FTC plans international 'zombie'-awareness campaign

FTC plans international 'zombie'-awareness campaign

The FTC, along with about 30 other regulatory bodies will launch a campaign to crack down on "zombie" networks.

The US Federal Trade Commission (FTC) in conjunction with regulatory bodies in about 30 countries, is about to launch a new education campaign directed at Internet service providers (ISPs). Its message? The zombies are out of control.

These zombie networks account for a large percentage of unsolicited email being sent on the Internet, said Don Blumenthal, Internet lab coordinator at the FTC, Don Blumenthal, said.

"I've seen estimates that anywhere from 80 to 90 per cent of the spam out there is processed through [zombie networks]," he said. "It is certainly a critical problem."

Attackers use malicious software distributed over the Internet to gain control over unsecured PCs and servers. They then use these zombie systems to do things such as launch denial of service (DoS) attacks, or send unsolicited email, generally without the knowledge of the system's owner. An average of 157,000 new zombies are identified each day, and much of the unwanted zombie activity is now coming from outside of the US, according to security company, CipherTrust.

The FTC launched the campaign in conjunction with many of the same agencies that participated in its secure your server antispam campaign last year, including agencies from Europe, Asia, and Latin America, Blumenthal said.

As part of the campaign, the FTC will send out letters to about 3000 ISPs asking them to examine the flow of their network traffic in order to identify potential spammers and to prevent some users from setting up servers that use the Internet standard port 25 number to identify themselves as email servers.

The FTC had also entered into a six-month contract with ICG to help notify ISPs of potential spam problems on their networks, Blumenthal said.
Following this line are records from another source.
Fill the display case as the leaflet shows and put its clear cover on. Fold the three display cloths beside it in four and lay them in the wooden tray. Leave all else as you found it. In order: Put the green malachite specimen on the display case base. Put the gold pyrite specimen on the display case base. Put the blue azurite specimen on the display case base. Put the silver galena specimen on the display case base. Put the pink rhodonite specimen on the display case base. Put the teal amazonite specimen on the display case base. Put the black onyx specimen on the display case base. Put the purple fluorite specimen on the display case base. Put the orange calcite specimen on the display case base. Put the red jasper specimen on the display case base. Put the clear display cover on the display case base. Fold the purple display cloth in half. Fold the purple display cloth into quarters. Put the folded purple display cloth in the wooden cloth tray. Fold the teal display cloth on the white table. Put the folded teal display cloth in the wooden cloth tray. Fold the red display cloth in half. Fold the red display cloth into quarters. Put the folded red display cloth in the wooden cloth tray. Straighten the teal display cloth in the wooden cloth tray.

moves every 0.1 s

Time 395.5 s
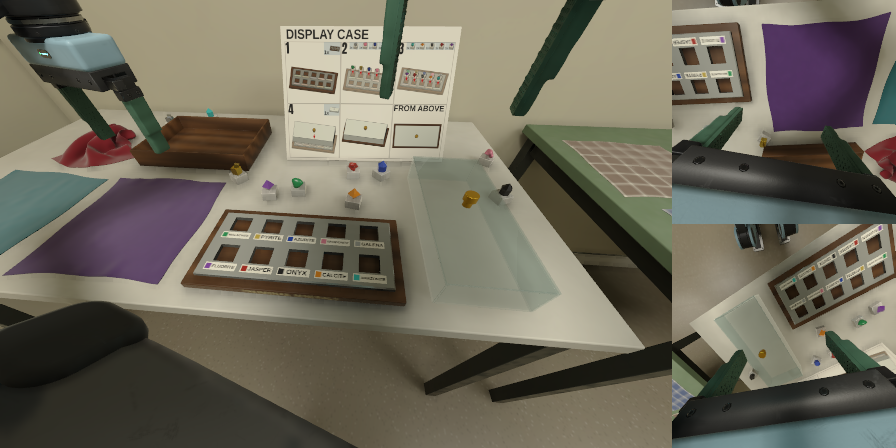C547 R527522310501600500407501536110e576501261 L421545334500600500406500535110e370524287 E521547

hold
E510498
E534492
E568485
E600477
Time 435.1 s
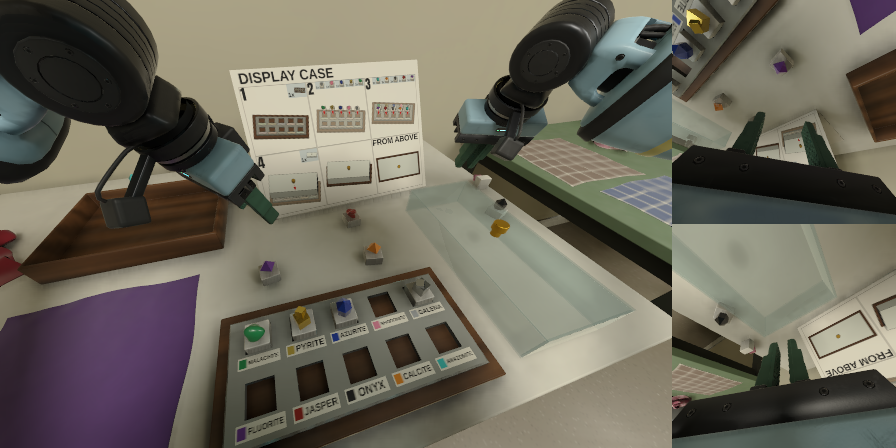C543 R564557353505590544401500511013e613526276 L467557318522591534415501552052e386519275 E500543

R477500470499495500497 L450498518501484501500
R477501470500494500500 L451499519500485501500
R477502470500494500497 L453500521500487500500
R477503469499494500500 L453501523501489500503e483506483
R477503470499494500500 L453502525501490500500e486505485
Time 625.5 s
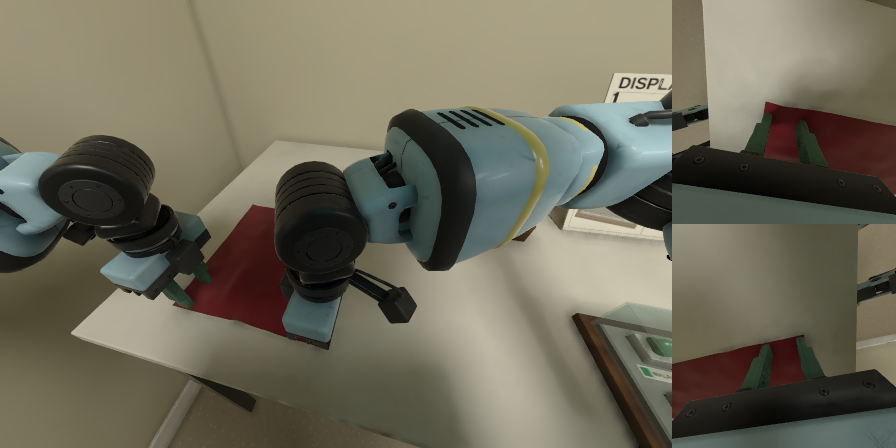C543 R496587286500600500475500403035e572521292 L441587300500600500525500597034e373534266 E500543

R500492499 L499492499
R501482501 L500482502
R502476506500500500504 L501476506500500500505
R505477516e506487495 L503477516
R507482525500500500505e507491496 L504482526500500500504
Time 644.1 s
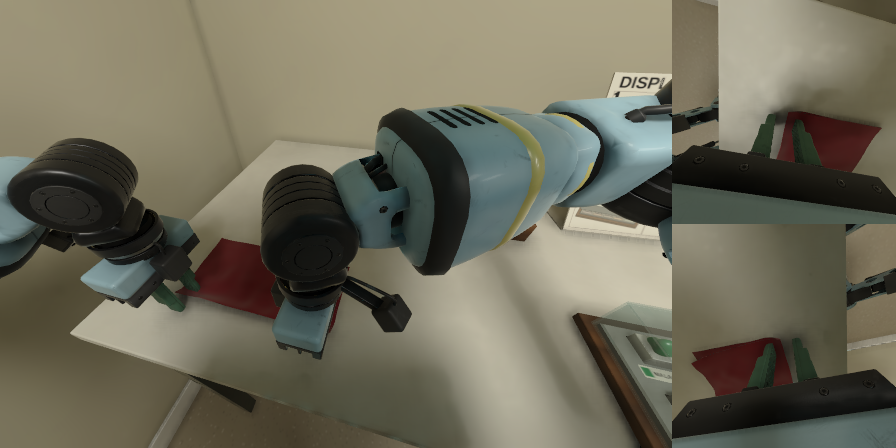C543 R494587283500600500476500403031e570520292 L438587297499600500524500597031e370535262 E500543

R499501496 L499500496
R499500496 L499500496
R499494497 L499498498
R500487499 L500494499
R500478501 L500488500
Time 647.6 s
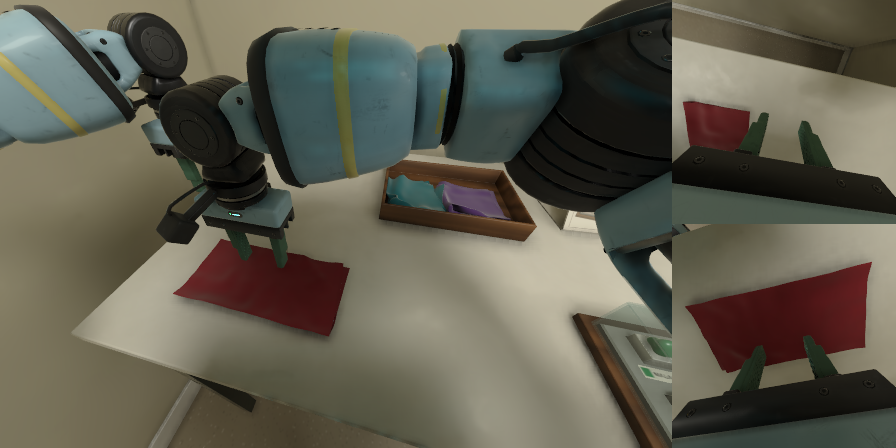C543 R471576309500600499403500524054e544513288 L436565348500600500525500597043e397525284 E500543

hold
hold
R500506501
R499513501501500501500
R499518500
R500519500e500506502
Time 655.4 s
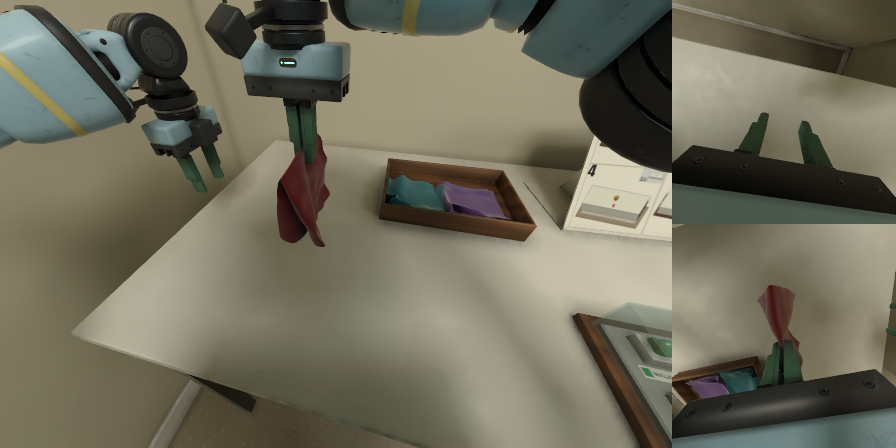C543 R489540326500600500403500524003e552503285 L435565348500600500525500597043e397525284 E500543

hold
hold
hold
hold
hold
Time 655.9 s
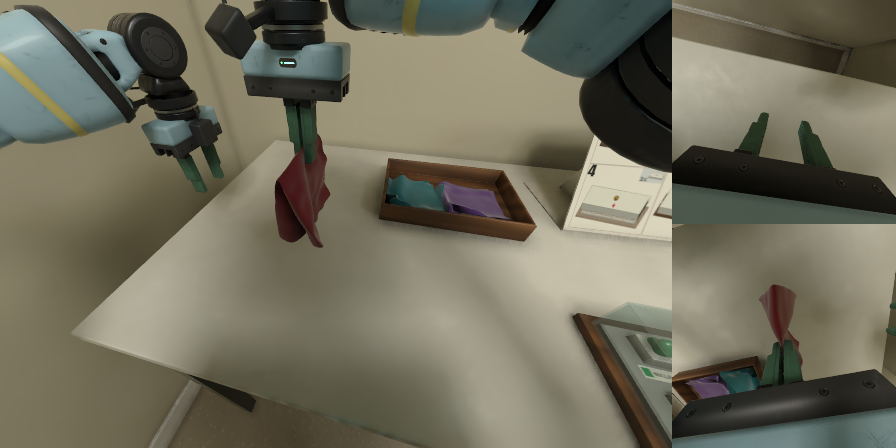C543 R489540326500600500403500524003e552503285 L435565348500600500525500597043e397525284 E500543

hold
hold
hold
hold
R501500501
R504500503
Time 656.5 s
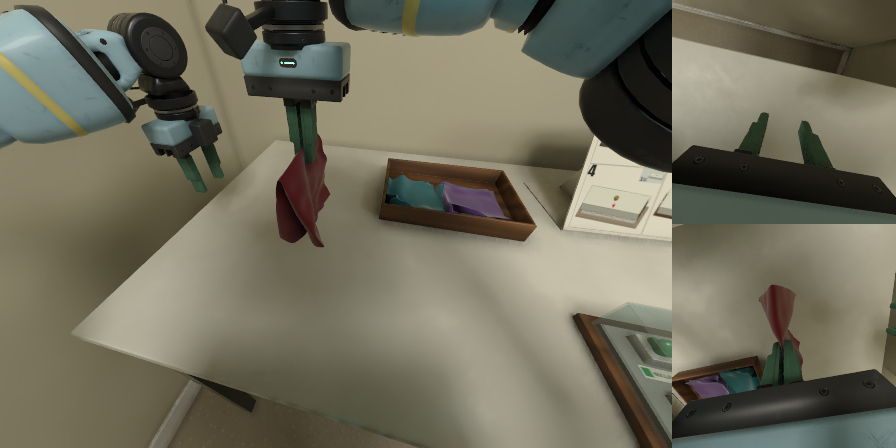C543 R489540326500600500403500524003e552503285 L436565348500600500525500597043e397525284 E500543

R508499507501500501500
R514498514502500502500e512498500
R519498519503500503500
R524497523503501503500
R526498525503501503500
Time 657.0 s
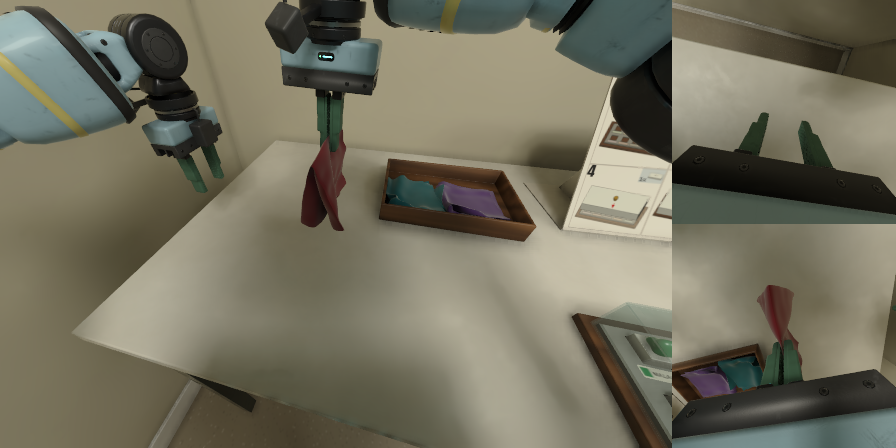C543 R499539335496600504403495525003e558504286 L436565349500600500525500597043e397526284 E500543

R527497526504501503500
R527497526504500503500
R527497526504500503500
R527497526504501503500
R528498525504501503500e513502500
Starting in about a month, the cyber-investigation company would begin searching for the sources of unsolicited email and notifying ISPs around the world of any problems that can be traced to their networks.

Many of the FTC's recommendations are already being implemented by ISPs, but the agencies involved would like to see them more widely adopted. Corporate email administrators would benefit from adopting the techniques as well, Blumenthal said.

Blumenthal would not comment on what, if any, regulatory measures the FTC was considering to address the zombie problem.

"This is an educational campaign, and that's really all it is," he said.